A structure can be built through a layer-by-layer application of material through a 3D printing method, which allows a freeform type of construction that removes the need for formwork. It opens up different possibilities for the kind of concrete structure that can be produced, as well as improving cost and productivity savings.

“About 60 per cent of the costs in concrete construction is the formwork. That formwork consists of materials such as timber, which can only be used once or twice. Eighty per cent of the waste worldwide is coming from the construction industry, and formwork is likely a large part of that. If you can use 3D printing technology, we don’t need to use formwork,” Prof. Sanjayan explains.

3D printing also has the potential to improve quality control through construction automating, with Prof. Sanjayan asserting that machines are better at performing repetitive tasks with high accuracy.

While the advancements made by the Swinburne research team have been significant, Prof. Sanjayan says there are still many technological issues to overcome.

He says the rise in 3D printing capabilities for the construction sector is drawn from the aerospace and manufacturing industries where the technology has already found a solid footing. “In the past 20 to 30 years, these sectors really been driving it a lot more compared to the construction industry, which is still largely manual.”

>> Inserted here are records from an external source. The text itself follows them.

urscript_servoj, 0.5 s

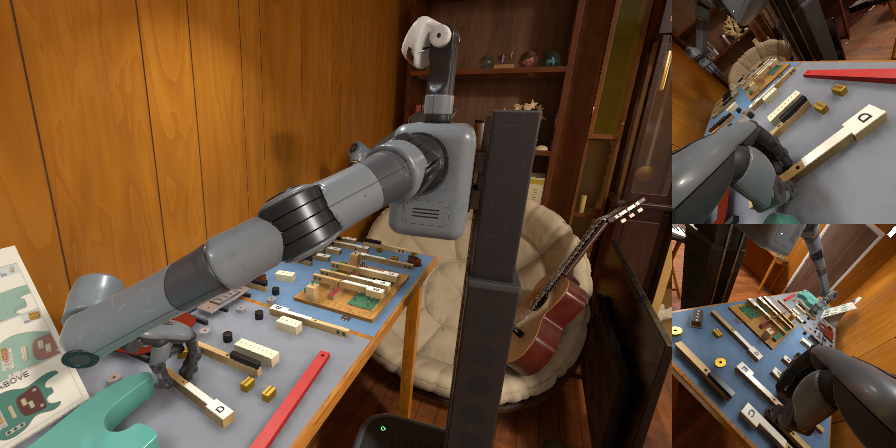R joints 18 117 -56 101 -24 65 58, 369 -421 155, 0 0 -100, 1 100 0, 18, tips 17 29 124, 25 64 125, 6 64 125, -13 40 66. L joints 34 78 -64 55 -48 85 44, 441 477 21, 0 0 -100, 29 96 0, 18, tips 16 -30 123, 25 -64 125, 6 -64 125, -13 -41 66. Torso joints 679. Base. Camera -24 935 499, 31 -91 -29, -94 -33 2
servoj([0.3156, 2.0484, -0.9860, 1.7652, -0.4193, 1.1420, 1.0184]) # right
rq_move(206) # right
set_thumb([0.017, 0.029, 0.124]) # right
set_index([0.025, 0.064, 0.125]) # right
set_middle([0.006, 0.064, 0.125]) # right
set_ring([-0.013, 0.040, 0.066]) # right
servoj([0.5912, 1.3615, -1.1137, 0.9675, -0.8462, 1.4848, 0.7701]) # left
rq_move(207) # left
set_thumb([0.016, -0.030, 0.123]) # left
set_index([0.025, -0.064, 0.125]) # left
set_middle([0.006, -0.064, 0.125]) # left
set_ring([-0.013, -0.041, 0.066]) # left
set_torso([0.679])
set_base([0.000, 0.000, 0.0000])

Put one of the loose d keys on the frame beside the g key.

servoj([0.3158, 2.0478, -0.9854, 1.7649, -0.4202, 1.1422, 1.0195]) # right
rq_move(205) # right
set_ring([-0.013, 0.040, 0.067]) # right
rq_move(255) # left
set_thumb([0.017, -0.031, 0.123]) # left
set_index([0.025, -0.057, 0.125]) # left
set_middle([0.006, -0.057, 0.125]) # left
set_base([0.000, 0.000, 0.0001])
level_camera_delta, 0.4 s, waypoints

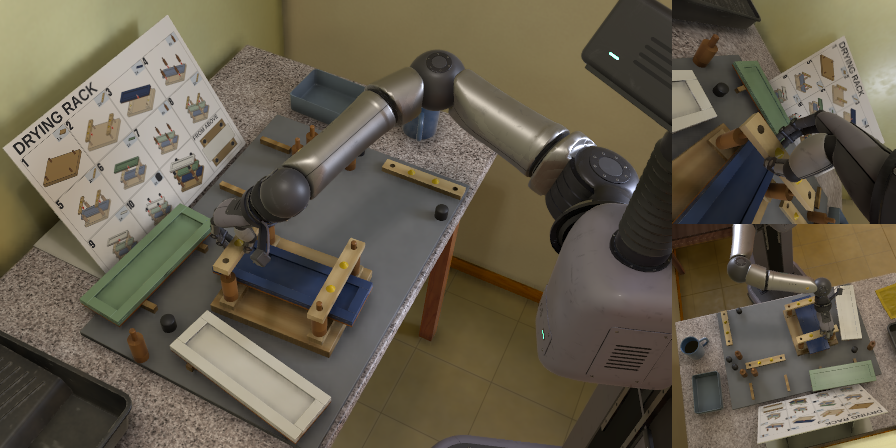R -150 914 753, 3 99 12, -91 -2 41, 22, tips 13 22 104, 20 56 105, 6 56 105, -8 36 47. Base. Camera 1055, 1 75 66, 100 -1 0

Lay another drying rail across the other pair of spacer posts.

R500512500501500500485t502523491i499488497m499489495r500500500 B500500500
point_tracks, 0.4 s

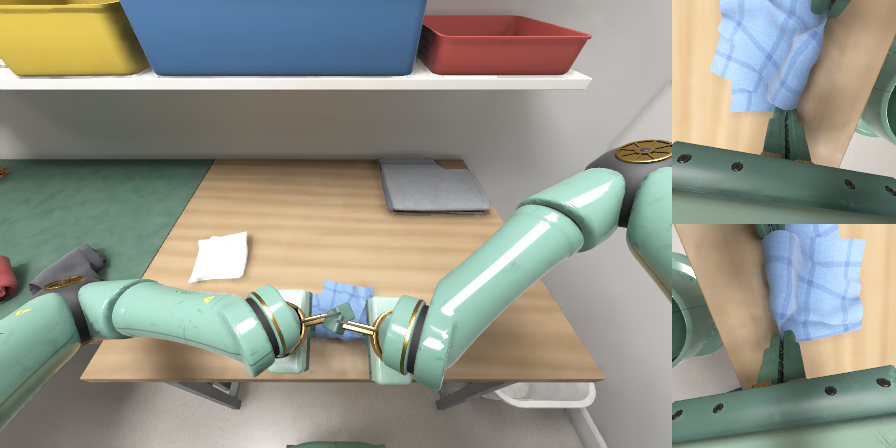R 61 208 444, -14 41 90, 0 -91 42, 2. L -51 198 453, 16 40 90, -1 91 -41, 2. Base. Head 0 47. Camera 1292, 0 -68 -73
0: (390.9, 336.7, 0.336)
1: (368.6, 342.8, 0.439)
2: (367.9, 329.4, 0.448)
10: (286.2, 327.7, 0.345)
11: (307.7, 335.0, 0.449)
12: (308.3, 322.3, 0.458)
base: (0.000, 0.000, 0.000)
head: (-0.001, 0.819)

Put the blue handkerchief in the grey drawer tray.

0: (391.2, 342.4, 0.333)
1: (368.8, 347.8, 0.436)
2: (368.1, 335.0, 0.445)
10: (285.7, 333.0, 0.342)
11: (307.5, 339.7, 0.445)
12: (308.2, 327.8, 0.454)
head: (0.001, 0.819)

Prof. Sanjayan says for the construction sector to adopt the 3D printing methods so well employed in the aerospace and manufacturing industries, there needs to be an effective technology transfer.

“We can access and bring the 3D printing technology over to the construction industry effectively because the hard work has already been done.

“The main issues we need to deal with is the size – we lift in tonnes, not kilos,” he says.

Because the aerospace industry deals in smaller applications, for instance, 3D printing needs to be to micrometre accuracy, whereas the construction and infrastructure sector requires closer to centimetre or millimetre accuracy.

“We can give up accuracy and make it up in cost because it’s the construction industry and it’ll need to be cost competitive,” Prof. Sanjayan points out.

While the Swinburne team has opened up opportunities in smaller construction applications for the 3D printed geopolymer, Prof. Sanjayan says they are beginning to explore how they can utilise the process for structural components.

“Another aspect we’re investigating is how to incorporate steel reinforcement into the technology, and we’re starting to work on polypropylene fibres as a steel alternative,” he says.

“Because it’s a new material, most of the applications for now need to be low risk, such as pavers and non-structural elements. Slowly, we need to consider using it to make load-bearing structures.”

Swinburne, in collaboration with the University of New South Wales, is also delivering a handbook guide for geopolymer concrete design and construction in general, which will be published by Standards Australia.

“We’re looking to specify geopolymer in construction and help encourage concrete companies to start supplying it,” Prof Sanjayan says.

“At the moment, there are no suppliers for geopolymer concrete in many states in Australia, which is limiting its implementation.”